Тогда он приподнялся с более энергичным движением и проговорил:
– Радостные дни, мне и вам?.. В высшей степени странная мысль! То, что ты еще полна радостных надежд, могло бы порадовать меня или возбудить мое удивление, если бы для меня вообще существовали еще подобные чувства. А если было бы иначе, то я теперь спросил бы тебя, какой соответствующий подарок сделала ты кровожадному зверю-императору за наше освобождение?
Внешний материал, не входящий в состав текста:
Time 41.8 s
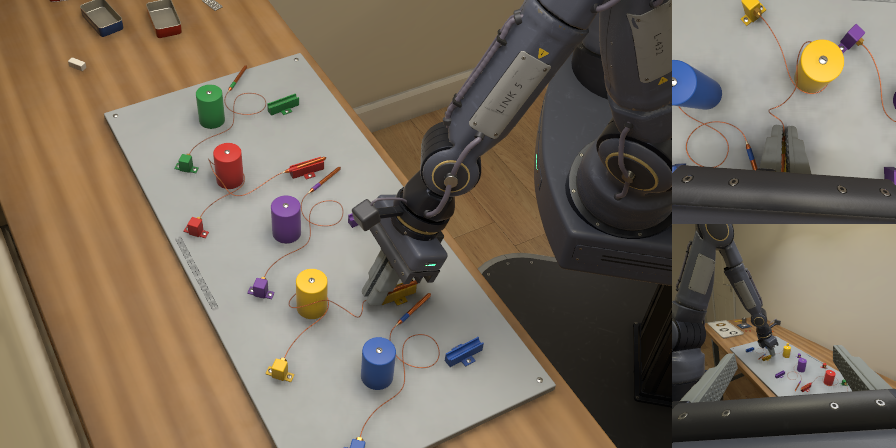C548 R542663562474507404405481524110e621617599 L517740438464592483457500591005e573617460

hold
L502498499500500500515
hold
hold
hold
Тут Мелисса в негодовании воскликнула: «Филипп!»
Он же продолжал:
– Александр говорит, что ты понравилась повелителю. Он зовет – и ты являешься. Разумеется, ведь он может приказывать. Вот во что может превратиться дочь резчика! Но что скажет на все это красавец Диодор? Почему ты так побледнела? Это, разумеется, такие вопросы, которые я должен был бы бросить тебе в лицо, если б был похож на прежнего человека. Теперь же спокойно говорю тебе: делай, что хочешь!
При этом нападении брата кровь отхлынула от щек Мелиссы. Его позорные ложные обвинения возбудили в ней глубочайшее негодование, но один взгляд на его искаженное лицо показал ей, как сильно он страдает, и в ее милосердой душе жалость пересилила вполне естественный гнев. Тяжела была эта борьба, но сочувствие одержало верх, и вместо того чтобы осадить его резким ответом, она пересилила себя, вкратце рассказав все, что с нею случилось, чтобы мягко отклонить от себя недостойное подозрение, которое, наверное, было для него в высшей степени мучительно. Она закончила свой рассказ в полной уверенности, что страдальцу будет приятно это объяснение, но он и не подумал поблагодарить ее за ласковую сдержанность и высказать свою радость. В том же прежнем тоне он проговорил:
– Тем лучше, если это действительно так. А если было бы иначе, то и с этим пришлось бы примириться. Теперь нет такой вещи, о которой я стал бы наводить справки, и так тому и следует быть. Только с телом я еще не могу совладать. Оно давит меня свинцовою тяжестью, и с каждым произносимым мною словом оно становится все тяжелее. Поэтому, прошу тебя, оставь меня одного!